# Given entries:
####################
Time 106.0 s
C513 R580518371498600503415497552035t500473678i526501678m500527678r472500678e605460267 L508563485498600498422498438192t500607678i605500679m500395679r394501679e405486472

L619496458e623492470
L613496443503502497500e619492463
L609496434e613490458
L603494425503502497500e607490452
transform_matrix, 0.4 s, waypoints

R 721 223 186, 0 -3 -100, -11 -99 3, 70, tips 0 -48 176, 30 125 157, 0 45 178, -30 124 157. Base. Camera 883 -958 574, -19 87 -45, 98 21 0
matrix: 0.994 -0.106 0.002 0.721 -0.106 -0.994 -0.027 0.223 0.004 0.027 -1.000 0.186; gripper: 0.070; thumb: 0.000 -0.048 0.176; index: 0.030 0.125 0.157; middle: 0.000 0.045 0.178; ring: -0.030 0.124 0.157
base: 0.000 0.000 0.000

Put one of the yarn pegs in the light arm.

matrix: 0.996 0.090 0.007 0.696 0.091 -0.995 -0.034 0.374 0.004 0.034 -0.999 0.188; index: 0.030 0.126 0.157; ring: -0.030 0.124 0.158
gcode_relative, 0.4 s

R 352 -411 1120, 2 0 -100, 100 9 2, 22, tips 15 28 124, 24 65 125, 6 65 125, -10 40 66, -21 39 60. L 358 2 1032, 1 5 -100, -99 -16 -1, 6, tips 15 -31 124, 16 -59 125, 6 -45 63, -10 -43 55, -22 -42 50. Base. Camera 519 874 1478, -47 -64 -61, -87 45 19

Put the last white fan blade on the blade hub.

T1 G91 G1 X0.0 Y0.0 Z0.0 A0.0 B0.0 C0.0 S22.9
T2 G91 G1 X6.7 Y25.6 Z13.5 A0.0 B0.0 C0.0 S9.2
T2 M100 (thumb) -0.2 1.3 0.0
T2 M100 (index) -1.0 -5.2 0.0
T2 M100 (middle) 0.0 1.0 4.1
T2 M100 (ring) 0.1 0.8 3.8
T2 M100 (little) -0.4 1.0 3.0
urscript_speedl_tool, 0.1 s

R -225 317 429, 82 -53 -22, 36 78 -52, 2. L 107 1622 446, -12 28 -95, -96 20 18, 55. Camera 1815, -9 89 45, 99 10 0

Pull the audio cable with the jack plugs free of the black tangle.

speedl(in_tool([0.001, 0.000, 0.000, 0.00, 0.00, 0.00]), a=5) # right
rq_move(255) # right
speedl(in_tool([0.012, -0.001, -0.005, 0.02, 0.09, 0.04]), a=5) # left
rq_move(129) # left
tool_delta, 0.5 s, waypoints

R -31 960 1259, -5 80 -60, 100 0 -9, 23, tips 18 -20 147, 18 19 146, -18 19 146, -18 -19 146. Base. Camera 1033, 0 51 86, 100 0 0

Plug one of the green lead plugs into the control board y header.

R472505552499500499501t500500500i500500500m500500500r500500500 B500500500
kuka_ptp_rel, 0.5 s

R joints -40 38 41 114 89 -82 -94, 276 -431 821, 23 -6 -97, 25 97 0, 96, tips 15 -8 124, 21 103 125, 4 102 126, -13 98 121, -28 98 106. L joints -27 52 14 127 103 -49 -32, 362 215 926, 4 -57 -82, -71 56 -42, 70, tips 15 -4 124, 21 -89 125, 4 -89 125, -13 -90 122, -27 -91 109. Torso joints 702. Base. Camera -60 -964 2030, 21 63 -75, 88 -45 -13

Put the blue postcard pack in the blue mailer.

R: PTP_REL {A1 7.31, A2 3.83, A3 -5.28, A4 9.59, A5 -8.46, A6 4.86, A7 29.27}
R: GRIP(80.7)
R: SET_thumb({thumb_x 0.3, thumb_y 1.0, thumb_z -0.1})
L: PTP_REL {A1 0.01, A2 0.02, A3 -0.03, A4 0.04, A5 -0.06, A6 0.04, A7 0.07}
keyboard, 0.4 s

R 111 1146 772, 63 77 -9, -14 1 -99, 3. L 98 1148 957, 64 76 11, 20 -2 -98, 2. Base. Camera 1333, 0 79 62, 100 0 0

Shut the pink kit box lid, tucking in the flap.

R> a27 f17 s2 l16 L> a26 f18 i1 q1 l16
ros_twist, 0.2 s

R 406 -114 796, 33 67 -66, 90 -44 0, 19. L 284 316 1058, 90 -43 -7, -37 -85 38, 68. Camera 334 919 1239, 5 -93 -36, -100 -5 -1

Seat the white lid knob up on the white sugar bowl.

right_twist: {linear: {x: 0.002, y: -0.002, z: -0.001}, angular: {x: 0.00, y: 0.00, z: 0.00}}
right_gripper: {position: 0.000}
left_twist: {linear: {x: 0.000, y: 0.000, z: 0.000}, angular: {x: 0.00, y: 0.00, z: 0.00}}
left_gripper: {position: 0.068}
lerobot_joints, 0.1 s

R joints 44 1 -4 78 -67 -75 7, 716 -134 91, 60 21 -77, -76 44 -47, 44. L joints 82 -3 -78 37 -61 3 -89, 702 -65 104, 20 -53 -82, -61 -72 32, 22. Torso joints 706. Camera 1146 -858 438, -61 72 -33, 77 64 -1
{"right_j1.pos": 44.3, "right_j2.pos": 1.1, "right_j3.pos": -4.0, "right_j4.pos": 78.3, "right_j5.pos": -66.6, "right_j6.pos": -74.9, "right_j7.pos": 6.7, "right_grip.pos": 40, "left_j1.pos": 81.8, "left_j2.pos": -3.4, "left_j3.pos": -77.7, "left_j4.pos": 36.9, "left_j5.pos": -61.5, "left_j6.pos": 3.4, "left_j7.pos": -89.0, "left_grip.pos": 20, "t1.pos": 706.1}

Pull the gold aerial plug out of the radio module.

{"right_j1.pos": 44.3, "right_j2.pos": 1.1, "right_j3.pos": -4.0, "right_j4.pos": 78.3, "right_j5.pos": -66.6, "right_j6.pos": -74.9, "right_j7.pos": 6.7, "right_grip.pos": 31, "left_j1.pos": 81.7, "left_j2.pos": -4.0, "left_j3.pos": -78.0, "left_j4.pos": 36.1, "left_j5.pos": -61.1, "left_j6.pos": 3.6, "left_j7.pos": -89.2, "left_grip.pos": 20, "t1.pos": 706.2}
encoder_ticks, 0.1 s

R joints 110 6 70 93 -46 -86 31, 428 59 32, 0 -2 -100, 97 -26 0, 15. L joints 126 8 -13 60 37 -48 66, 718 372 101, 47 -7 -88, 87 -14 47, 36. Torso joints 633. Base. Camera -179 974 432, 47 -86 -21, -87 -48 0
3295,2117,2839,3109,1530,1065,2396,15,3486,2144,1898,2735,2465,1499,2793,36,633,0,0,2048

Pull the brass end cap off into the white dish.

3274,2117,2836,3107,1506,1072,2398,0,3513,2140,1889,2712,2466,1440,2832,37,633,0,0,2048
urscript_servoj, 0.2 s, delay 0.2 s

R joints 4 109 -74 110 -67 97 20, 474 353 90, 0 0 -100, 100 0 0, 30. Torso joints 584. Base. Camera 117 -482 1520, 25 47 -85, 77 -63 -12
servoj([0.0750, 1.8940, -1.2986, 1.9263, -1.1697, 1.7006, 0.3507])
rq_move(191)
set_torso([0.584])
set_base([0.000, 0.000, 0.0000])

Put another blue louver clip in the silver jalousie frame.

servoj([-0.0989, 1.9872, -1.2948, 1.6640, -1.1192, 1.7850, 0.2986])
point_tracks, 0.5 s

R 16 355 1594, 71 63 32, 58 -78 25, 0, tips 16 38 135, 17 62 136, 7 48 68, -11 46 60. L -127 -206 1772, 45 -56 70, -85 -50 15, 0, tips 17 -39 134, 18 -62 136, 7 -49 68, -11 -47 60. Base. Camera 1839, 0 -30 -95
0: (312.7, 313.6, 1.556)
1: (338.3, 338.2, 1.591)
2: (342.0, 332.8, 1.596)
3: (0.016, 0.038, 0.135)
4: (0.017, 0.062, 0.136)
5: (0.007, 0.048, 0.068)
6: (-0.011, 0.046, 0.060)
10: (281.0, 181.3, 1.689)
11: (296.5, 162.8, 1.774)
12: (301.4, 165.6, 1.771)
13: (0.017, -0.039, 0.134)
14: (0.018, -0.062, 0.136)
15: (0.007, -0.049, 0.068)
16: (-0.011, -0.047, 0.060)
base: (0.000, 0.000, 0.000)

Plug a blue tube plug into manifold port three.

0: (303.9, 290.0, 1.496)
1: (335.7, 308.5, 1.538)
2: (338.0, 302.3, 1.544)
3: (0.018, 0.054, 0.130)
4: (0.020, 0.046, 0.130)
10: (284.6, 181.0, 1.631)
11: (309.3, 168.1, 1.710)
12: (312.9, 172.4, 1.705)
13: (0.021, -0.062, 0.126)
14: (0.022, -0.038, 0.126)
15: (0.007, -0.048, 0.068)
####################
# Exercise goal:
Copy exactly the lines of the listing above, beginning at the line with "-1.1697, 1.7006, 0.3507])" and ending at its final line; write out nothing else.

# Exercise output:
servoj([0.0750, 1.8940, -1.2986, 1.9263, -1.1697, 1.7006, 0.3507])
rq_move(191)
set_torso([0.584])
set_base([0.000, 0.000, 0.0000])

Put another blue louver clip in the silver jalousie frame.

servoj([-0.0989, 1.9872, -1.2948, 1.6640, -1.1192, 1.7850, 0.2986])
point_tracks, 0.5 s

R 16 355 1594, 71 63 32, 58 -78 25, 0, tips 16 38 135, 17 62 136, 7 48 68, -11 46 60. L -127 -206 1772, 45 -56 70, -85 -50 15, 0, tips 17 -39 134, 18 -62 136, 7 -49 68, -11 -47 60. Base. Camera 1839, 0 -30 -95
0: (312.7, 313.6, 1.556)
1: (338.3, 338.2, 1.591)
2: (342.0, 332.8, 1.596)
3: (0.016, 0.038, 0.135)
4: (0.017, 0.062, 0.136)
5: (0.007, 0.048, 0.068)
6: (-0.011, 0.046, 0.060)
10: (281.0, 181.3, 1.689)
11: (296.5, 162.8, 1.774)
12: (301.4, 165.6, 1.771)
13: (0.017, -0.039, 0.134)
14: (0.018, -0.062, 0.136)
15: (0.007, -0.049, 0.068)
16: (-0.011, -0.047, 0.060)
base: (0.000, 0.000, 0.000)

Plug a blue tube plug into manifold port three.

0: (303.9, 290.0, 1.496)
1: (335.7, 308.5, 1.538)
2: (338.0, 302.3, 1.544)
3: (0.018, 0.054, 0.130)
4: (0.020, 0.046, 0.130)
10: (284.6, 181.0, 1.631)
11: (309.3, 168.1, 1.710)
12: (312.9, 172.4, 1.705)
13: (0.021, -0.062, 0.126)
14: (0.022, -0.038, 0.126)
15: (0.007, -0.048, 0.068)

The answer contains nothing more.